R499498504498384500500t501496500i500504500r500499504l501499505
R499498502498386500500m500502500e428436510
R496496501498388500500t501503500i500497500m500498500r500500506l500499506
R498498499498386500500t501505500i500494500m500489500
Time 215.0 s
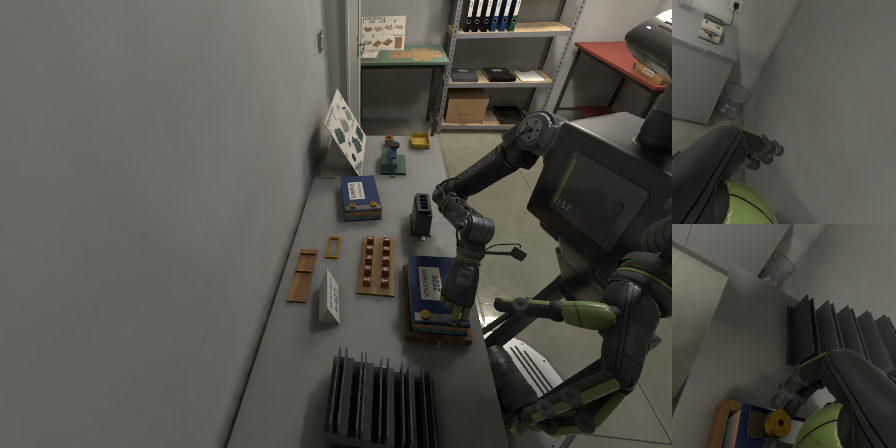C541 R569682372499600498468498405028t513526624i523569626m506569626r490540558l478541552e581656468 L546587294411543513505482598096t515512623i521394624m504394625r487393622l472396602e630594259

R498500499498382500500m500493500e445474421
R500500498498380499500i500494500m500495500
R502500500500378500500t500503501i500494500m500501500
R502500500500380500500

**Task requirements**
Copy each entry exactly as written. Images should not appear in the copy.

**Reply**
R499498504498384500500t501496500i500504500r500499504l501499505
R499498502498386500500m500502500e428436510
R496496501498388500500t501503500i500497500m500498500r500500506l500499506
R498498499498386500500t501505500i500494500m500489500
Time 215.0 s
C541 R569682372499600498468498405028t513526624i523569626m506569626r490540558l478541552e581656468 L546587294411543513505482598096t515512623i521394624m504394625r487393622l472396602e630594259

R498500499498382500500m500493500e445474421
R500500498498380499500i500494500m500495500
R502500500500378500500t500503501i500494500m500501500
R502500500500380500500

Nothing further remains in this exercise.